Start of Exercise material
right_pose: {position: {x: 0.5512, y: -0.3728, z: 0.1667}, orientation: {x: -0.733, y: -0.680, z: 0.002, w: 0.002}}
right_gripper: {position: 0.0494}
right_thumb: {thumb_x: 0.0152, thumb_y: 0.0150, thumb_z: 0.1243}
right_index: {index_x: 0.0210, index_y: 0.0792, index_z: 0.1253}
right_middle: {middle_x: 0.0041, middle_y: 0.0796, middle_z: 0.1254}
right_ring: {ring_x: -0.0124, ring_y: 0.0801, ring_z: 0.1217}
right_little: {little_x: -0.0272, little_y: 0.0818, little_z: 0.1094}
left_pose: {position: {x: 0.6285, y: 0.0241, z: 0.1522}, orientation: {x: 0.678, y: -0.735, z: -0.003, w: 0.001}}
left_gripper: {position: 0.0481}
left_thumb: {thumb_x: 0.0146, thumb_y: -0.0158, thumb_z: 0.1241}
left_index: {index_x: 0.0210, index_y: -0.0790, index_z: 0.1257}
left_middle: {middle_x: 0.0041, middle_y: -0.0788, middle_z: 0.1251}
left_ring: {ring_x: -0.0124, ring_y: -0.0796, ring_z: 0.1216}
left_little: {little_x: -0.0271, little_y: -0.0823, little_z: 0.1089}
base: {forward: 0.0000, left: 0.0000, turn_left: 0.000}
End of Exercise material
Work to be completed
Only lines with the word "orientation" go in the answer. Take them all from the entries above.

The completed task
right_pose: {position: {x: 0.5512, y: -0.3728, z: 0.1667}, orientation: {x: -0.733, y: -0.680, z: 0.002, w: 0.002}}
left_pose: {position: {x: 0.6285, y: 0.0241, z: 0.1522}, orientation: {x: 0.678, y: -0.735, z: -0.003, w: 0.001}}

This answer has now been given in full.